Angelo sneered at him. “So the rats are already deserting the sinking ship, are they? I don’t care if you’re Neuman, Tel. I already have all the fanatics I need. And I sure as hell don’t need another partner. What power I have is mine, and I won’t share it with anyone else!”
“I really do suggest you think again,” said Markham. He moved over to stand before Angelo, confronting him directly with a steady gaze and his best commanding voice. “I am now connected to people who could be very useful to you, and your Church. People and . . . organizations you can’t even imagine. I can make things happen, with just a word here and a word there. I can open doors that even your current influence couldn’t budge. I come to you today in friendship, with my hands open. Deny me now, turn me away, and when I come to you again it might not be in so friendly a manner.”
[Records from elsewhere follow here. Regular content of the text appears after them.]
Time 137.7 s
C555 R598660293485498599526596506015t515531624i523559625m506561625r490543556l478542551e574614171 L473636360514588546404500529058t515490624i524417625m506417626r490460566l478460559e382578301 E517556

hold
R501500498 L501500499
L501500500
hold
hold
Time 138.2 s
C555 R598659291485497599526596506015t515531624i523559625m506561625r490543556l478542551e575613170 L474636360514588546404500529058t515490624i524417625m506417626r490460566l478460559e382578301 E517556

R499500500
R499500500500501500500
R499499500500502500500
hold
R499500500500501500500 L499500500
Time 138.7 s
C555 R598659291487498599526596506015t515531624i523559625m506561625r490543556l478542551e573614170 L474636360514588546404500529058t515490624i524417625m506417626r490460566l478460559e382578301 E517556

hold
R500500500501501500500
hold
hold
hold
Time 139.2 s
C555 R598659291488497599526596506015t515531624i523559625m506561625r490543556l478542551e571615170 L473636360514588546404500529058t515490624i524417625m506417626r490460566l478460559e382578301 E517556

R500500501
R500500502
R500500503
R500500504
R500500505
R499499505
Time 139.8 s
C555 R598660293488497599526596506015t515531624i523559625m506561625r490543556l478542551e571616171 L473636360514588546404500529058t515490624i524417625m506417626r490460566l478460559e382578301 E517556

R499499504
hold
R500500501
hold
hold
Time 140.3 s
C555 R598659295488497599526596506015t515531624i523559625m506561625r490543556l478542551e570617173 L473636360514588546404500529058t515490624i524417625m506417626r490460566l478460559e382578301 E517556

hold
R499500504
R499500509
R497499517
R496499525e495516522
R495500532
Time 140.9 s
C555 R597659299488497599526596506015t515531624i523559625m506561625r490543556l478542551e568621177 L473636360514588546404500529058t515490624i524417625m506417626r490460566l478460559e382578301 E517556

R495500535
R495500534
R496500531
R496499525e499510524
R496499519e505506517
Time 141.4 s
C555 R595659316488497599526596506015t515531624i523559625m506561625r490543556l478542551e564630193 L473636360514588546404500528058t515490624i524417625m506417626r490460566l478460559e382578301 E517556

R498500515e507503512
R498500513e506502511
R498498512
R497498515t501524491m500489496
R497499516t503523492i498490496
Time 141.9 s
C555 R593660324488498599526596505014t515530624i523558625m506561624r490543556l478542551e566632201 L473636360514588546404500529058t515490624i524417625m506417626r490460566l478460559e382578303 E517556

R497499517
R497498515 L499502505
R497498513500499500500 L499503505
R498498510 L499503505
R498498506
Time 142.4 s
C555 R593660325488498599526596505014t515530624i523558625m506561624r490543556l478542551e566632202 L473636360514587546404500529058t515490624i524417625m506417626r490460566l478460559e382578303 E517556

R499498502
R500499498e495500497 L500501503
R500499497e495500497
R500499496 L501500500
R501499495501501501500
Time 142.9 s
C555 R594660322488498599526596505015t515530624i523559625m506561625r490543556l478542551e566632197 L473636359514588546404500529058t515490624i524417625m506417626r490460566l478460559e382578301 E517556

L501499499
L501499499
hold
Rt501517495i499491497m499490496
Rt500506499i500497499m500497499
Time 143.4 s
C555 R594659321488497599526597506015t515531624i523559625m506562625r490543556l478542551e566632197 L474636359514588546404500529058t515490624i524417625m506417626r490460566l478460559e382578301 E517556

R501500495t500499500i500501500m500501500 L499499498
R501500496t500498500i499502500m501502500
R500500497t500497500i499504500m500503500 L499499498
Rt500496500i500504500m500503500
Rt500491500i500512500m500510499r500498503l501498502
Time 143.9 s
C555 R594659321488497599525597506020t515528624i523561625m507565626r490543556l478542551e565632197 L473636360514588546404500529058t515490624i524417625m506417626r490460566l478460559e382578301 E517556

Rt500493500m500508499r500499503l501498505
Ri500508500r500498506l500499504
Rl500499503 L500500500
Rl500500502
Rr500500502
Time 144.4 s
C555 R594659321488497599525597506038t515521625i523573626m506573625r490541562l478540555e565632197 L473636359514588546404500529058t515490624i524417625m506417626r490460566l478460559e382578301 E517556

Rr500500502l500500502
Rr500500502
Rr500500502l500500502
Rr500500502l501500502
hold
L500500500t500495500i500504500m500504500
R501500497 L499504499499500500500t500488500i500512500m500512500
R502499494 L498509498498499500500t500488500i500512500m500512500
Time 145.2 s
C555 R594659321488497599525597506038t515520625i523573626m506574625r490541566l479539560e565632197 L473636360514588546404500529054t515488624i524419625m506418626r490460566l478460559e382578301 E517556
“Ah, shove it up your majority,” said Angelo. “You always did try and bully me out of what was rightfully mine. Well, not anymore, Tel. Don’t let the door hit you on the arse on your way out.”
Markham shrugged easily, entirely unmoved. “There never was any talking to you when you’re in one of your moods. And by the way; give Mother a call. She says it’s been ages since she last heard from you.”